Pesquisa detecta substâncias tóxicas em 100% dos fones de ouvido analisados

Um estudo europeu divulgado nesta quinta-feira (26) pela organização ambiental checa Arnika concluiu que todos os modelos de fones de ouvido avaliados, independentemente da faixa de preço, contêm substâncias químicas, potencialmente tóxicas, associadas a alterações no sistema hormonal.

A pesquisa examinou 81 modelos comercializados na Europa, analisando 180 amostras de componentes plásticos, tanto rígidos quanto flexíveis.
O levantamento apontou que todos os dispositivos continham bisfenóis, compostos amplamente utilizados na indústria e conhecidos por sua ação como desreguladores endócrinos.
Entre eles, o bisfenol A (BPA), já alvo de restrições severas em diversos países, foi identificado em 98% das amostras. Seu substituto mais comum, o bisfenol S (BPS), apareceu em mais de três quartos dos itens testados. O estudo foi financiado pela União Europeia e conduzido em cinco países da Europa Central.
Do premium ao econômico
A análise incluiu produtos de grandes fabricantes globais, como Apple, Sony, Samsung e Panasonic, além de marcas voltadas ao público infantil e ao segmento gamer, como Razer, Logitech e HyperX. Também foram avaliados modelos de baixo custo vendidos em plataformas online.
A conclusão é desconfortável para o consumidor: pagar mais caro não significa, necessariamente, adquirir um produto mais seguro. As substâncias foram encontradas em todo o espectro do mercado.
Karolína Brabcová, especialista em substâncias químicas da Arnika, afirma que o problema vai além da simples presença dos compostos no plástico. "Essas substâncias não são apenas aditivos inertes. Elas podem migrar dos fones diretamente para o nosso corpo", explicou.
Fatores como calor corporal e suor, comuns durante exercícios físicos, podem acelerar essa transferência pela pele. Embora não representem um risco imediato, a exposição contínua preocupa, especialmente entre adolescentes. “No caso dos desreguladores endócrinos, não existe um nível verdadeiramente seguro”, alertou.
Falhas na regulação
O estudo também chama atenção para uma prática recorrente na indústria química: a substituição de compostos proibidos por versões levemente modificadas da mesma molécula. Essas variações escapam temporariamente das listas de restrição, mas mantêm estrutura e efeitos tóxicos semelhantes.

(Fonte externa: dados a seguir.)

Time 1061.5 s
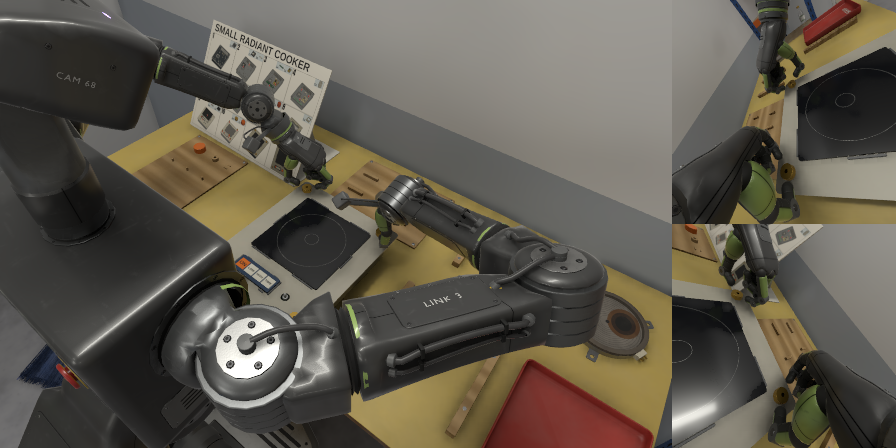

Para os pesquisadores, os resultados indicam uma falha sistêmica na fiscalização da segurança química no setor eletrônico.
Emese Gulyás, especialista em consumo sustentável da Associação Húngara de Consumidores Conscientes, defende uma mudança de abordagem: "A legislação atual é lenta e ultrapassada. Precisamos de regras europeias harmonizadas que proíbam classes inteiras de substâncias perigosas, não apenas moléculas específicas", defendeu.
Além da proteção à saúde, o debate também envolve sustentabilidade. A presença de compostos tóxicos em plásticos dificulta a reciclagem segura e perpetua a circulação de materiais contaminados na cadeia produtiva.